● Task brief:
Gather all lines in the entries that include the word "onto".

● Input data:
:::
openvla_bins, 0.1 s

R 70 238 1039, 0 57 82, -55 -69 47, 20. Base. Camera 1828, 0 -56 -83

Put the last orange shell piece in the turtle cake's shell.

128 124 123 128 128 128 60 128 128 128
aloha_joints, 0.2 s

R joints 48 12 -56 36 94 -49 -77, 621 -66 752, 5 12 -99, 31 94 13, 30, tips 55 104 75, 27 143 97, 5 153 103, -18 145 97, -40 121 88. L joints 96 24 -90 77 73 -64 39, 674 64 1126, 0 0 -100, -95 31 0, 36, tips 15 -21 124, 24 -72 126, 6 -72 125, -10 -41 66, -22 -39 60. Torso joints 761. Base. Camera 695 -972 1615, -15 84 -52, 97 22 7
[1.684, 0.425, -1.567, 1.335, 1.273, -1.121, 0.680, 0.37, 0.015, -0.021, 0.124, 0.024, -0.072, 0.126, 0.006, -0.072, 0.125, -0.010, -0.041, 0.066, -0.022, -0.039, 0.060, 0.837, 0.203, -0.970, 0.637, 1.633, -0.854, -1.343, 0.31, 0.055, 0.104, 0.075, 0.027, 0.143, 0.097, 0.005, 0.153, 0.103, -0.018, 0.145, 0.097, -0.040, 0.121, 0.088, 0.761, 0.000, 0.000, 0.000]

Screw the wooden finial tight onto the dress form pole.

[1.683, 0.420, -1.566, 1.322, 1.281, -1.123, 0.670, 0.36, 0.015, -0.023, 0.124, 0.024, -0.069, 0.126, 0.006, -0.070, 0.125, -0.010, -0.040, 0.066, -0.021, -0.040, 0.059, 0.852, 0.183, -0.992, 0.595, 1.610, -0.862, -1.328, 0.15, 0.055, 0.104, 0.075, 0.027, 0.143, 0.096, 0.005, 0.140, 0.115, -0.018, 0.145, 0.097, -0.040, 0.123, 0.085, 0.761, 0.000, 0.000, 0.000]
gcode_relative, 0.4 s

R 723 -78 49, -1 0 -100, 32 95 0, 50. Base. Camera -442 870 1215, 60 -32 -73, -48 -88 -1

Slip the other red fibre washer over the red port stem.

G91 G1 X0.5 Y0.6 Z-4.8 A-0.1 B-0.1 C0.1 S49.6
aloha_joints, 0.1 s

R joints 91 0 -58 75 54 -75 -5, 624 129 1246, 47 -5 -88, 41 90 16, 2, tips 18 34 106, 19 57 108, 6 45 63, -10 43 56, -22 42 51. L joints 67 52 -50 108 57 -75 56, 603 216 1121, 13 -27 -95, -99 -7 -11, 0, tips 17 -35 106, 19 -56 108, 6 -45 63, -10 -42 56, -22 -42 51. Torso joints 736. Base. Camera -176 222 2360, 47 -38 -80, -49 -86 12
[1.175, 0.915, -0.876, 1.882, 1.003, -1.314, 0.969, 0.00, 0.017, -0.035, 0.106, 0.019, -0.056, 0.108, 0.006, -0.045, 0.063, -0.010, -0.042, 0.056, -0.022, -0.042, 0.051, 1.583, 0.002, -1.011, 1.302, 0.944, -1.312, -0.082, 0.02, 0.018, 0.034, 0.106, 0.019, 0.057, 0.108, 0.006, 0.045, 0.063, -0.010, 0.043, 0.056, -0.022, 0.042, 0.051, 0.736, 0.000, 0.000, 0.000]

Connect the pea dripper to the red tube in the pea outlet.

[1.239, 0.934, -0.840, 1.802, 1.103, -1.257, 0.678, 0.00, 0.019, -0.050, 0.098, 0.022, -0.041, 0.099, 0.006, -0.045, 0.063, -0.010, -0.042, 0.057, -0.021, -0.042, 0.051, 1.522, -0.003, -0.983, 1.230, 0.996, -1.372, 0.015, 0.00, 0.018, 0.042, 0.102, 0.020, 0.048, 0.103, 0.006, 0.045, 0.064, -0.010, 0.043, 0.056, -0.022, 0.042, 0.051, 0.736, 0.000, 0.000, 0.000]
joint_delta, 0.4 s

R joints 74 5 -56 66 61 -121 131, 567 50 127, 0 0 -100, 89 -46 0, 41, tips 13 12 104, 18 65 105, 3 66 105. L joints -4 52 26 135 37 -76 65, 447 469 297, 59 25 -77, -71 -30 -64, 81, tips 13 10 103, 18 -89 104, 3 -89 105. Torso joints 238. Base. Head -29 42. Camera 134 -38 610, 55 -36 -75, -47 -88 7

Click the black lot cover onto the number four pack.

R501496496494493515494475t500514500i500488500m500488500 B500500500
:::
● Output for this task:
Screw the wooden finial tight onto the dress form pole.
Click the black lot cover onto the number four pack.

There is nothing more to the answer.